Of the several very-long edges between cities, it looks like most of them appear near the *end* of the tour. That makes sense: when there are only a few cities left, it is not surprising that the nearest one might be far away. So here's an idea:

Use the greedy algorithm for all but the last few cities (about 8), then use the exact algorithm over all possible ways to complete the tour.

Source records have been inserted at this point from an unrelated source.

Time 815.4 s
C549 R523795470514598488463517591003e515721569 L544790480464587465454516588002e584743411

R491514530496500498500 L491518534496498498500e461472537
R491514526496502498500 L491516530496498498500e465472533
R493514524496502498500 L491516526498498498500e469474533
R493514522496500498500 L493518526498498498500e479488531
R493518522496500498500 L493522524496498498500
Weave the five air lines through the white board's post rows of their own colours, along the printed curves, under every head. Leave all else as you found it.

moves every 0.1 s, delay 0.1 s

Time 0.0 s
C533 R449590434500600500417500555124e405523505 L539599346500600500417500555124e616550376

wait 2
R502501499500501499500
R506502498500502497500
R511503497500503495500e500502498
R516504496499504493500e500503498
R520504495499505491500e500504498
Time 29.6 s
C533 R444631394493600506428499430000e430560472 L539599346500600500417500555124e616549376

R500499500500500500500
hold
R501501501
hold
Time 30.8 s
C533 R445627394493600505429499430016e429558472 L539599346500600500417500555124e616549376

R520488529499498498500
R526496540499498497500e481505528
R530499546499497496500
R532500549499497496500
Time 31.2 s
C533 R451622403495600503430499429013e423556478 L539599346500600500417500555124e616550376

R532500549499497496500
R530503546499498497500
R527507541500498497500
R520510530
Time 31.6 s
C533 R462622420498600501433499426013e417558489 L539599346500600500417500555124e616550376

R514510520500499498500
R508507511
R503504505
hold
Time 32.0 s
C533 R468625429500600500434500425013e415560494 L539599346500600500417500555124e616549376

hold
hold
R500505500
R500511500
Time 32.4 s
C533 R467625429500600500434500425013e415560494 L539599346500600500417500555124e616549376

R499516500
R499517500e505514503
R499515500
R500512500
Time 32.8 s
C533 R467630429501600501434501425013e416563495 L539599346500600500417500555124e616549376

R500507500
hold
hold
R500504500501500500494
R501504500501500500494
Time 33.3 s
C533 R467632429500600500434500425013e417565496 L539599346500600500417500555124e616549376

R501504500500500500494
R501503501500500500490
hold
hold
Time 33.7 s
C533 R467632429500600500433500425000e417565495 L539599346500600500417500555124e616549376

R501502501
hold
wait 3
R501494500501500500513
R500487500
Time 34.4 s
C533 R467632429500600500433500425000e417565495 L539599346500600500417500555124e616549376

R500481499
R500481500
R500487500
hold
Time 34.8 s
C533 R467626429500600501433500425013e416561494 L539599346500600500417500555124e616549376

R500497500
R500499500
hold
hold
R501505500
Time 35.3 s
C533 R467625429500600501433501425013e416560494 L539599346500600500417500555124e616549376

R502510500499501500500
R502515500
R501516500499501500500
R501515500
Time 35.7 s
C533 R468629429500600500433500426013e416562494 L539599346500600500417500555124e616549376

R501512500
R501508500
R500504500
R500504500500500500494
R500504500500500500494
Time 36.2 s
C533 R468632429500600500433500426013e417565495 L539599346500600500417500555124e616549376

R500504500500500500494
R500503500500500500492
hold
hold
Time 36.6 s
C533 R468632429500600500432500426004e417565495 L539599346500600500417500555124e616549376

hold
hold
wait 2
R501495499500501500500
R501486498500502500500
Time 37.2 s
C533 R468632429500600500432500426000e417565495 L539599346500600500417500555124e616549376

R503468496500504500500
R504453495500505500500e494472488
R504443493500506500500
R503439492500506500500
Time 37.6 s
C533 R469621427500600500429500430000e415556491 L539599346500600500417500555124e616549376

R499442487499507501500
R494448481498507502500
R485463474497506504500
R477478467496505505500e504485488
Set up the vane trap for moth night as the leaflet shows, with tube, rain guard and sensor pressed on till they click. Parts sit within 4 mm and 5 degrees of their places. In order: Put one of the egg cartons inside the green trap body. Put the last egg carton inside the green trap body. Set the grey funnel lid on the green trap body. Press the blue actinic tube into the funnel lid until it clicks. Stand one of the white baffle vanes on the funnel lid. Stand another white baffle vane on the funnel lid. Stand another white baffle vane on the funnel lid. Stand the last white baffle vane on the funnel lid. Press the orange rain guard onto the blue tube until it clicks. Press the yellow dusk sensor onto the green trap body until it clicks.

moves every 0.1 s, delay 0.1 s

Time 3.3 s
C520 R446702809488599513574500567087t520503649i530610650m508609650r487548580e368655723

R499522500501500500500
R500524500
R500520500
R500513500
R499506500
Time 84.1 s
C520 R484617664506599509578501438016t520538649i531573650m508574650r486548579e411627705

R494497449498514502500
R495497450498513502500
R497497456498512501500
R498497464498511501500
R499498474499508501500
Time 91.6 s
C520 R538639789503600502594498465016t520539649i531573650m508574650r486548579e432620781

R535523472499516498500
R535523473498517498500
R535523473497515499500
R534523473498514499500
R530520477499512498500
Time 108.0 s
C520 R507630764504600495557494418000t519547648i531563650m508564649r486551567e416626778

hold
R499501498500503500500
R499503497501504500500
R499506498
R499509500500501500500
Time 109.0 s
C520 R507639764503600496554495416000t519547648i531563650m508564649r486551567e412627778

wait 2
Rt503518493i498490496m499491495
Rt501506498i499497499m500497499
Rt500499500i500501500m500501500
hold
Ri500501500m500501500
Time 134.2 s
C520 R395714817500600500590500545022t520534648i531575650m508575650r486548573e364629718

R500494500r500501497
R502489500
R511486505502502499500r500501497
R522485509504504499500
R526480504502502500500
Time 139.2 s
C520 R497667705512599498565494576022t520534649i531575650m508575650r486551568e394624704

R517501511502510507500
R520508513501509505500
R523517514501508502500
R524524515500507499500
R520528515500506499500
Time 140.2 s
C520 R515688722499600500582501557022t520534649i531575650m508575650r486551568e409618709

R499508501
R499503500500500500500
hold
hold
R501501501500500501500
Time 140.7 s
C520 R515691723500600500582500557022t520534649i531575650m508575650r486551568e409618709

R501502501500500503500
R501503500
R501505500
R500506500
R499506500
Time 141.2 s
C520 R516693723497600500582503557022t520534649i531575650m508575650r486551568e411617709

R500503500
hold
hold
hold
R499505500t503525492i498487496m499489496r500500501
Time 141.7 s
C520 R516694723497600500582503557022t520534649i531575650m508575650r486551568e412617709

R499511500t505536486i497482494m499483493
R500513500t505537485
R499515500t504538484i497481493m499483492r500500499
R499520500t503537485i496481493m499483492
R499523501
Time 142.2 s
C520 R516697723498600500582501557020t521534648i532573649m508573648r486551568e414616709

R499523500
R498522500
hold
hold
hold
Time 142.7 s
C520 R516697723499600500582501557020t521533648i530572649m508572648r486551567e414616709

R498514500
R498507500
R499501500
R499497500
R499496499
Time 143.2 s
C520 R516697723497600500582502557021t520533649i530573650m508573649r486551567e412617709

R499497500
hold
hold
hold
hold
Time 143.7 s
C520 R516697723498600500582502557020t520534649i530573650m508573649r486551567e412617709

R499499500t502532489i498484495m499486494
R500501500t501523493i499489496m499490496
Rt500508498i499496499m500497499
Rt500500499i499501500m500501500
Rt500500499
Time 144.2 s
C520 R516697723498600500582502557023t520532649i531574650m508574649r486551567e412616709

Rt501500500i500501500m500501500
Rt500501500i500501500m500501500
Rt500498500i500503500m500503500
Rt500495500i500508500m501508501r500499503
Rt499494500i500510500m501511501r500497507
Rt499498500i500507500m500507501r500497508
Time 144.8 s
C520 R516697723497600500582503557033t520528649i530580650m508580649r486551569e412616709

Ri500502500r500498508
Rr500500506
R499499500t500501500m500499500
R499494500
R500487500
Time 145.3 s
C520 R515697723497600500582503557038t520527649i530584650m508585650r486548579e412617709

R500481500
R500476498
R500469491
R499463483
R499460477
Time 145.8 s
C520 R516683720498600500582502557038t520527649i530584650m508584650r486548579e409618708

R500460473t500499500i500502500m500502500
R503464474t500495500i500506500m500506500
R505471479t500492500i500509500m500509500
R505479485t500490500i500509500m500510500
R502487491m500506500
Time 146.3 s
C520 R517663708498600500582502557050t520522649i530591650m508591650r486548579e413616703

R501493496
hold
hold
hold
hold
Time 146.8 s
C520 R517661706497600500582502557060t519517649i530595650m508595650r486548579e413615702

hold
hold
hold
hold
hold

This is another example of the "pick a number from 1 to $n!$" idea, this time picking $8!$ as the number of tours to consider.
We'll define the function `greedy_exact_end_TSP`

to take a parameter `end_size`

to say how many cities at the end we will consider an exact solution for. The default is `end_size=8`

. Suppose we are solving a 1000-city problem and have constructed a greedy tour through 992 cities, and now want to complete the final 8 cities. We will consider all 8! = 40,320 permutations of those cities. The simple way to do that is: generate all permutations of the 8 cities, and one at a time, append the 8 onto the 992 to yield a 1000-city tour, and calculate the total-distance for each such tour. Choose the shortest.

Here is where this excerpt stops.